Dans son rapport du 13 décembre 2006, le Dr BATAILLE, expert, conclut :

- à la persistance d'anxiété sur un terrain psychologique personnel permettant de prendre progressivement ses distances ;

- à la stabilité des séquelles actuelles qui ne portent pas atteintes à la capacité économique ;

- à une ITT de 100% du 21 septembre au 30 septembre 2001 ;

- à une ITP de 50% du 1er octobre au 30 novembre 2001 ;

- à une ITP de 30% du 1er décembre 2001 au 31 mars 2002 ;

- à une ITP de 20% du 1er avril au 31 août 2002 ;

- à une ITP de 10% du 1er septembre au 31 décembre 2002 ;

- à la consolidation du cas (sans répercussion économique) le 1er janvier 2003 avec invalidité de 5% ;

- Vu le dossier de la procédure,

- Vu le mémoire en réponse du Délégué du Ministre déposé en date du 26 octobre 2007 et le mémoire en réplique déposé par la requérante en date du 22 novembre 2007,

- Vu le rapport établi le 9 octobre 2007 ,

- Vu les notifications aux parties des divers actes ;

Vu la feuille d'audience du 28 Janvier 2008 ,

Entendue à cette audience :

Madame A. DELHEZ, présidente en son rapport,

Le délégué du Ministre de la Justice n'était pas présent et pas représenté.

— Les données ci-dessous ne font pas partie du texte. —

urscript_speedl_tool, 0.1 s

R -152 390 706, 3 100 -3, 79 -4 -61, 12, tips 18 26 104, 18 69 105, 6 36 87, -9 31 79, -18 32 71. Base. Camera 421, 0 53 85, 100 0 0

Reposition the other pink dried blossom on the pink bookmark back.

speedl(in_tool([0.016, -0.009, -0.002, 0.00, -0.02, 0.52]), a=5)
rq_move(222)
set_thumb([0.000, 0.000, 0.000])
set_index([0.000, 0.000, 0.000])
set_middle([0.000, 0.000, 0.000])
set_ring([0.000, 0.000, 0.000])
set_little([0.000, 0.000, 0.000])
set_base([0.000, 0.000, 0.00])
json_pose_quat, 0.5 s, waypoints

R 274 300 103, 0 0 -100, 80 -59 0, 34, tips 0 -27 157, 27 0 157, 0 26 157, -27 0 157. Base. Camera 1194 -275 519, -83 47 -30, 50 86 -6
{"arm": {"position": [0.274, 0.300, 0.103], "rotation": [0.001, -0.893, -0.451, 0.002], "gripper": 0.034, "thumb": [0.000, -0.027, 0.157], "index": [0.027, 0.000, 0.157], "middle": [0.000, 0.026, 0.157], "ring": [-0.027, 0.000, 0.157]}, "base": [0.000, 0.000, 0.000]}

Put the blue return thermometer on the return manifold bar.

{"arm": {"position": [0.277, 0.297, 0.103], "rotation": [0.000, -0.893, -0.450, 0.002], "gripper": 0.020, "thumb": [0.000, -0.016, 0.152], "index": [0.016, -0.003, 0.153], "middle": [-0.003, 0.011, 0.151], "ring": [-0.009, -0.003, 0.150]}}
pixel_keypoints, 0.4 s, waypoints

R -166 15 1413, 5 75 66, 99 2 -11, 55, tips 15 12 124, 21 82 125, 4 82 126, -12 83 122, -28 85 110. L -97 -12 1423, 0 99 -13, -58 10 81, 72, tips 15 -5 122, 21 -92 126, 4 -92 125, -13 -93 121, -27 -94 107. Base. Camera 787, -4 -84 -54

Recevabilité de la demande

Il résulte des éléments du dossier que les conditions de recevabilité pour une demande d'aide principale sont remplies.

Fondement de la décision

Tenant compte,

- des frais médicaux et pharmaceutiques pour un montant de 102,87 euros ;

- du suivi thérapeutique poursuivi auprès du service d'aide aux victimes durant 3 mois après les faits;

- de ce que l'expert octroie une invalidité de 5% sans répercussion économique ;

- de ce qu'aucune assurance n'est intervenue ;

- de ce que la requérante, dans son courrier du 22 novembre 2007, a expressément manifesté son souhait à être entendue par la Commission ;

- de ce que la requérante a été convoquée à l'audience du 28 janvier 2008 ;

- de ce que la requérante ne s'est pas présentée à l'audience du 28 Janvier 2008 et n'a pas avisé la Commission de son absence ;

- de ce que l'article 31 1° de la loi du 1er août 1985 stipule que la Commission peut octroyer une aide aux personnes qui ont subi un préjudice physique ou psychique important résultant directement d'un acte intentionnel de violence ;

- de ce qu'au vu des pièces du dossier la Commission considère que la requérante n'a pas démontré le caractère important de son préjudice ;

PAR CES MOTIFS :

Vu les articles 30 à 41 de la loi du 1er août 1985 portant des mesures fiscales et autres modifiée par les lois des 26 mars et 22 avril 2003, les articles 28 à 32 de l'arrêté royal du 18 décembre 1986 relatif à la Commission pour l'aide aux victimes d'actes intentionnels de violence, les articles 39 à 42 des lois coordonnées du 18 juillet 1966 sur l'emploi des langues en matière administrative,

La Commission, statuant par défaut à l'égard de la requérante et par défaut à l'égard du délégué du Ministre, en audience publique,

- déclare la demande recevable mais non fondée ;

Ainsi fait, en langue française, le 19 février 2008.